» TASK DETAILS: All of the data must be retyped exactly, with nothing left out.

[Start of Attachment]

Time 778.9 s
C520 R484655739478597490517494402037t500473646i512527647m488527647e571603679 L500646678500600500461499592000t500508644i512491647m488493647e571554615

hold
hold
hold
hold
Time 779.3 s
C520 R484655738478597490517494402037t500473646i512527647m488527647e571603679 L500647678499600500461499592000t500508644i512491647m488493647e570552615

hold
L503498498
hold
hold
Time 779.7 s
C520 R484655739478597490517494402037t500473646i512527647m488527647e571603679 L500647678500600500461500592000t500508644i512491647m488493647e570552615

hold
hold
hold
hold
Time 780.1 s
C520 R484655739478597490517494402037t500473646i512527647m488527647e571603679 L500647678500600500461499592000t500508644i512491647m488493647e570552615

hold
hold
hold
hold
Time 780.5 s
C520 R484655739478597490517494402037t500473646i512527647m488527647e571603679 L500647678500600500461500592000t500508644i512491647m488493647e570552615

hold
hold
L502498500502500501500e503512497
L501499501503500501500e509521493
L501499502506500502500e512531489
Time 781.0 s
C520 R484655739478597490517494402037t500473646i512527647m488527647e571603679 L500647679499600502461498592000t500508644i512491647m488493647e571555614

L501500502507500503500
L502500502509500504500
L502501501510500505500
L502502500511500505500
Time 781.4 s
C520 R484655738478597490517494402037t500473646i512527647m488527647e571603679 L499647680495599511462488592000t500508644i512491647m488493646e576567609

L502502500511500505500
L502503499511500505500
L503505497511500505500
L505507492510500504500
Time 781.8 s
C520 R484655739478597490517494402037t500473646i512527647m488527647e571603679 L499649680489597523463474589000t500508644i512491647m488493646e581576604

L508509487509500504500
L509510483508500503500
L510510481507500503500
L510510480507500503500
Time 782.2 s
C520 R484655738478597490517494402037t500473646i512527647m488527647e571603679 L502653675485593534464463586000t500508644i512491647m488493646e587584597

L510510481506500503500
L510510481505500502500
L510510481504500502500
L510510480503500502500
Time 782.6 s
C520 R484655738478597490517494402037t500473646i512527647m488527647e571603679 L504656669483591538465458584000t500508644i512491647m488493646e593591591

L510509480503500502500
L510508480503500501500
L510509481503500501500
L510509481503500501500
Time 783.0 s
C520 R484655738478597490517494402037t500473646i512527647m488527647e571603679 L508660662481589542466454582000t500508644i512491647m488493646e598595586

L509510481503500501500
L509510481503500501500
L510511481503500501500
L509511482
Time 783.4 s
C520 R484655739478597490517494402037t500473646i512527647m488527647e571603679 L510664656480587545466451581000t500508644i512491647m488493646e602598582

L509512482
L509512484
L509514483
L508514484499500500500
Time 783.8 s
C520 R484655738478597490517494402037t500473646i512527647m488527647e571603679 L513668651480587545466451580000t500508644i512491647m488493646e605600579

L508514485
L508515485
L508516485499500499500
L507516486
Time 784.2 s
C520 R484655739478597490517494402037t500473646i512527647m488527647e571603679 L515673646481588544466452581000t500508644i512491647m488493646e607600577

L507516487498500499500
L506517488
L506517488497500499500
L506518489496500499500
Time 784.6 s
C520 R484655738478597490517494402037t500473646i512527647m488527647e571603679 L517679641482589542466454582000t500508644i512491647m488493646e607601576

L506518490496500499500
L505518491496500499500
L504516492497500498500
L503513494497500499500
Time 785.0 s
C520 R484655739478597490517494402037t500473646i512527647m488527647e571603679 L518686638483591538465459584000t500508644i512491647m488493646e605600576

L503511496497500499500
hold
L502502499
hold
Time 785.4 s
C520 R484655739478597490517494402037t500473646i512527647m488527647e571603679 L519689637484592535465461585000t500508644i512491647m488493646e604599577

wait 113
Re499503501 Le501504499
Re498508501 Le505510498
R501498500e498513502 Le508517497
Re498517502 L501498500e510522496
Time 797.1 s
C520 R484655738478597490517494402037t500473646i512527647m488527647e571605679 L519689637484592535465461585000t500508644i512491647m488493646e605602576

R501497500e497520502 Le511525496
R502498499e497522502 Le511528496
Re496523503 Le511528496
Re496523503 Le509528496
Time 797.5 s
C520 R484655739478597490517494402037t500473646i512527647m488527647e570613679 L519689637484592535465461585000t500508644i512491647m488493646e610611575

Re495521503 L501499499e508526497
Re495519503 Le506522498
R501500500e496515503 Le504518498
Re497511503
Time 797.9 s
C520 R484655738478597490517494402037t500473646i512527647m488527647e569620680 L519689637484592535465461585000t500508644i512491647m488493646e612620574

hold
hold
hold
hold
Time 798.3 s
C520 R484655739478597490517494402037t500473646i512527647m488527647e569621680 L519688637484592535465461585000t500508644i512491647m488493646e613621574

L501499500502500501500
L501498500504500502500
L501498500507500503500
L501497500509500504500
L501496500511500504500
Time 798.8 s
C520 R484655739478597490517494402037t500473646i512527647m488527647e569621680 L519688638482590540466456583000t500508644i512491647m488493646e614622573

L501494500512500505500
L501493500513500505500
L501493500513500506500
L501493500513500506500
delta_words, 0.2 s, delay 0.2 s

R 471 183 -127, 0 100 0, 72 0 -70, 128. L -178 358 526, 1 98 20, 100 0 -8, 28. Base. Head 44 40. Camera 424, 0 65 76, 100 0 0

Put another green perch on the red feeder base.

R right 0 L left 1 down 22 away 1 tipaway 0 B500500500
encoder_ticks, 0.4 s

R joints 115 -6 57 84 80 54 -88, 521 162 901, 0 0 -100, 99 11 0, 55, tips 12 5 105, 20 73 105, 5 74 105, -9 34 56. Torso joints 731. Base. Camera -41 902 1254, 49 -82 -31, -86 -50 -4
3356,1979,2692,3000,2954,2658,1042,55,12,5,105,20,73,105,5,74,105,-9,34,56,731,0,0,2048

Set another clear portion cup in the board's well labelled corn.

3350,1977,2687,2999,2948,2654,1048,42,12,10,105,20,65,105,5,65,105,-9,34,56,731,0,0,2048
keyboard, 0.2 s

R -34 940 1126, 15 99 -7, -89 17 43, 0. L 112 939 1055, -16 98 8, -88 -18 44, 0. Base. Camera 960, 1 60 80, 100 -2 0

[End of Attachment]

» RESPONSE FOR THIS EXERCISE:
Time 778.9 s
C520 R484655739478597490517494402037t500473646i512527647m488527647e571603679 L500646678500600500461499592000t500508644i512491647m488493647e571554615

hold
hold
hold
hold
Time 779.3 s
C520 R484655738478597490517494402037t500473646i512527647m488527647e571603679 L500647678499600500461499592000t500508644i512491647m488493647e570552615

hold
L503498498
hold
hold
Time 779.7 s
C520 R484655739478597490517494402037t500473646i512527647m488527647e571603679 L500647678500600500461500592000t500508644i512491647m488493647e570552615

hold
hold
hold
hold
Time 780.1 s
C520 R484655739478597490517494402037t500473646i512527647m488527647e571603679 L500647678500600500461499592000t500508644i512491647m488493647e570552615

hold
hold
hold
hold
Time 780.5 s
C520 R484655739478597490517494402037t500473646i512527647m488527647e571603679 L500647678500600500461500592000t500508644i512491647m488493647e570552615

hold
hold
L502498500502500501500e503512497
L501499501503500501500e509521493
L501499502506500502500e512531489
Time 781.0 s
C520 R484655739478597490517494402037t500473646i512527647m488527647e571603679 L500647679499600502461498592000t500508644i512491647m488493647e571555614

L501500502507500503500
L502500502509500504500
L502501501510500505500
L502502500511500505500
Time 781.4 s
C520 R484655738478597490517494402037t500473646i512527647m488527647e571603679 L499647680495599511462488592000t500508644i512491647m488493646e576567609

L502502500511500505500
L502503499511500505500
L503505497511500505500
L505507492510500504500
Time 781.8 s
C520 R484655739478597490517494402037t500473646i512527647m488527647e571603679 L499649680489597523463474589000t500508644i512491647m488493646e581576604

L508509487509500504500
L509510483508500503500
L510510481507500503500
L510510480507500503500
Time 782.2 s
C520 R484655738478597490517494402037t500473646i512527647m488527647e571603679 L502653675485593534464463586000t500508644i512491647m488493646e587584597

L510510481506500503500
L510510481505500502500
L510510481504500502500
L510510480503500502500
Time 782.6 s
C520 R484655738478597490517494402037t500473646i512527647m488527647e571603679 L504656669483591538465458584000t500508644i512491647m488493646e593591591

L510509480503500502500
L510508480503500501500
L510509481503500501500
L510509481503500501500
Time 783.0 s
C520 R484655738478597490517494402037t500473646i512527647m488527647e571603679 L508660662481589542466454582000t500508644i512491647m488493646e598595586

L509510481503500501500
L509510481503500501500
L510511481503500501500
L509511482
Time 783.4 s
C520 R484655739478597490517494402037t500473646i512527647m488527647e571603679 L510664656480587545466451581000t500508644i512491647m488493646e602598582

L509512482
L509512484
L509514483
L508514484499500500500
Time 783.8 s
C520 R484655738478597490517494402037t500473646i512527647m488527647e571603679 L513668651480587545466451580000t500508644i512491647m488493646e605600579

L508514485
L508515485
L508516485499500499500
L507516486
Time 784.2 s
C520 R484655739478597490517494402037t500473646i512527647m488527647e571603679 L515673646481588544466452581000t500508644i512491647m488493646e607600577

L507516487498500499500
L506517488
L506517488497500499500
L506518489496500499500
Time 784.6 s
C520 R484655738478597490517494402037t500473646i512527647m488527647e571603679 L517679641482589542466454582000t500508644i512491647m488493646e607601576

L506518490496500499500
L505518491496500499500
L504516492497500498500
L503513494497500499500
Time 785.0 s
C520 R484655739478597490517494402037t500473646i512527647m488527647e571603679 L518686638483591538465459584000t500508644i512491647m488493646e605600576

L503511496497500499500
hold
L502502499
hold
Time 785.4 s
C520 R484655739478597490517494402037t500473646i512527647m488527647e571603679 L519689637484592535465461585000t500508644i512491647m488493646e604599577

wait 113
Re499503501 Le501504499
Re498508501 Le505510498
R501498500e498513502 Le508517497
Re498517502 L501498500e510522496
Time 797.1 s
C520 R484655738478597490517494402037t500473646i512527647m488527647e571605679 L519689637484592535465461585000t500508644i512491647m488493646e605602576

R501497500e497520502 Le511525496
R502498499e497522502 Le511528496
Re496523503 Le511528496
Re496523503 Le509528496
Time 797.5 s
C520 R484655739478597490517494402037t500473646i512527647m488527647e570613679 L519689637484592535465461585000t500508644i512491647m488493646e610611575

Re495521503 L501499499e508526497
Re495519503 Le506522498
R501500500e496515503 Le504518498
Re497511503
Time 797.9 s
C520 R484655738478597490517494402037t500473646i512527647m488527647e569620680 L519689637484592535465461585000t500508644i512491647m488493646e612620574

hold
hold
hold
hold
Time 798.3 s
C520 R484655739478597490517494402037t500473646i512527647m488527647e569621680 L519688637484592535465461585000t500508644i512491647m488493646e613621574

L501499500502500501500
L501498500504500502500
L501498500507500503500
L501497500509500504500
L501496500511500504500
Time 798.8 s
C520 R484655739478597490517494402037t500473646i512527647m488527647e569621680 L519688638482590540466456583000t500508644i512491647m488493646e614622573

L501494500512500505500
L501493500513500505500
L501493500513500506500
L501493500513500506500
delta_words, 0.2 s, delay 0.2 s

R 471 183 -127, 0 100 0, 72 0 -70, 128. L -178 358 526, 1 98 20, 100 0 -8, 28. Base. Head 44 40. Camera 424, 0 65 76, 100 0 0

Put another green perch on the red feeder base.

R right 0 L left 1 down 22 away 1 tipaway 0 B500500500
encoder_ticks, 0.4 s

R joints 115 -6 57 84 80 54 -88, 521 162 901, 0 0 -100, 99 11 0, 55, tips 12 5 105, 20 73 105, 5 74 105, -9 34 56. Torso joints 731. Base. Camera -41 902 1254, 49 -82 -31, -86 -50 -4
3356,1979,2692,3000,2954,2658,1042,55,12,5,105,20,73,105,5,74,105,-9,34,56,731,0,0,2048

Set another clear portion cup in the board's well labelled corn.

3350,1977,2687,2999,2948,2654,1048,42,12,10,105,20,65,105,5,65,105,-9,34,56,731,0,0,2048
keyboard, 0.2 s

R -34 940 1126, 15 99 -7, -89 17 43, 0. L 112 939 1055, -16 98 8, -88 -18 44, 0. Base. Camera 960, 1 60 80, 100 -2 0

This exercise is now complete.